Using the OpenAI SDK

import OpenAI from 'openai';

const client = new OpenAI({
  baseURL: 'http://localhost:21110/v1',
  apiKey: storedPmaToken, // the pma_xxx token from pairing
});

const stream = await client.chat.completions.create({
  model: 'claude',
  messages: [{ role: 'user', content: 'Hello!' }],
  stream: true,
});

for await (const chunk of stream) {
  process.stdout.write(chunk.choices[0]?.delta?.content || '');
}

Native app integration

plug-my-ai isn't just for web apps. Any application that can make HTTP requests can integrate — desktop apps, CLI tools, IDE extensions, mobile apps on the local network.

Swift (macOS / iOS)

// Pair with plug-my-ai
var request = URLRequest(url: URL(string: "http://localhost:21110/v1/connect")!)
request.httpMethod = "POST"
request.setValue("application/json", forHTTPHeaderField: "Content-Type")
request.httpBody = try JSONEncoder().encode([
    "app_name": "My Mac App",
    "app_url": "https://mymacapp.com"
])
let (data, _) = try await URLSession.shared.data(for: request)
let result = try JSONDecoder().decode(ConnectResponse.self, from: data)
// Poll result.request_id, then store the token

Python

import requests

# Pair
resp = requests.post("http://localhost:21110/v1/connect", json={
    "app_name": "My Python Tool",
    "app_url": "https://mytool.dev"
})
request_id = resp.json()["request_id"]

# Poll until approved
import time
while True:
    poll = requests.get(f"http://localhost:21110/v1/connect/{request_id}")
    data = poll.json()
    if data["status"] == "approved":
        token = data["token"]
        break
    time.sleep(1)

# Use it with the OpenAI SDK
from openai import OpenAI
client = OpenAI(base_url="http://localhost:21110/v1", api_key=token)
response = client.chat.completions.create(
    model="claude",
    messages=[{"role": "user", "content": "Hello!"}]
)

Rust

// Using reqwest
let client = reqwest::Client::new();
let res = client.post("http://localhost:21110/v1/connect")
    .json(&serde_json::json!({
        "app_name": "My Rust App",
        "app_url": "https://myrust.app"
    }))
    .send().await?;
let connect: ConnectResponse = res.json().await?;
// Poll, then use the token for chat completions

Best practices

Disclaimers & FAQ

Is this secure?

plug-my-ai runs entirely locally. No data leaves the user's machine except to the AI provider they've configured. Tokens are app-specific and revocable. The daemon only listens on localhost — it's not accessible from the network.
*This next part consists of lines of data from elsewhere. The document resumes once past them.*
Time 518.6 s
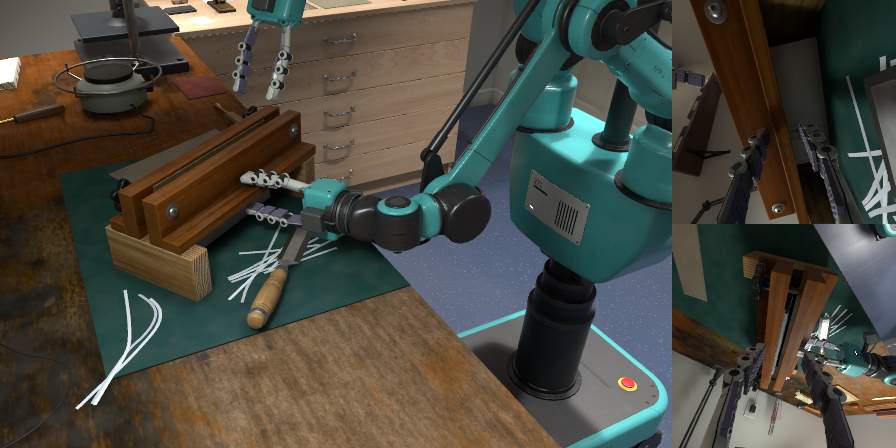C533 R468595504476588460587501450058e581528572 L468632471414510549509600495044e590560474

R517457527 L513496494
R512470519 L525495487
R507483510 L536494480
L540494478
Does this violate provider terms of service?

plug-my-ai routes requests through the user's own subscriptions and API keys. It doesn't share accounts, bypass rate limits, or resell access. Users are responsible for complying with their provider's terms of service.

What about rate limits?

The user's provider rate limits apply. plug-my-ai doesn't add or bypass any limits. If a user's Claude Code subscription has a usage cap, that cap applies to requests through plug-my-ai.

What if plug-my-ai isn't installed?

Requests to localhost:21110 will fail with a connection error. Detect this and show an install prompt or fall back to your own AI backend.
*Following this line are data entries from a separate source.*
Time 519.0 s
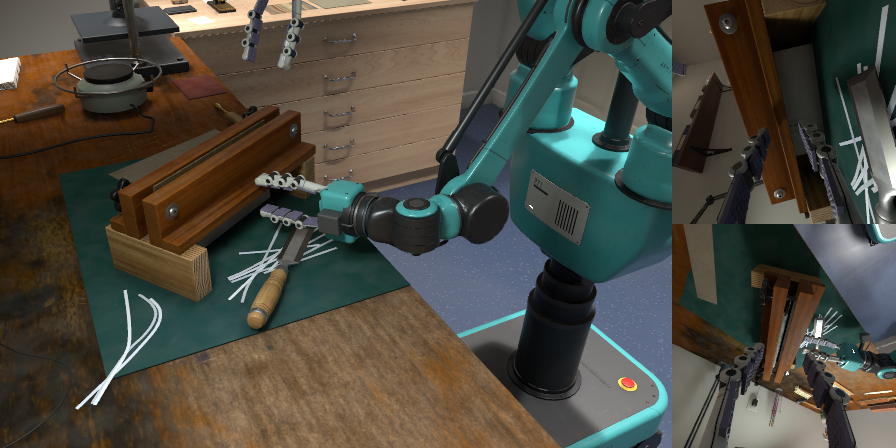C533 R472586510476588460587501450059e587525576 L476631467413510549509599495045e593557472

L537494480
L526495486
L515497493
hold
Can I use this commercially?

Yes. plug-my-ai is open source (MIT license). You can integrate it into commercial products without restriction.

What providers are supported?

Currently: Claude Code (subscription routing), with direct API key support (Anthropic, OpenAI), Ollama, and more coming soon. The provider system is extensible — contributions welcome.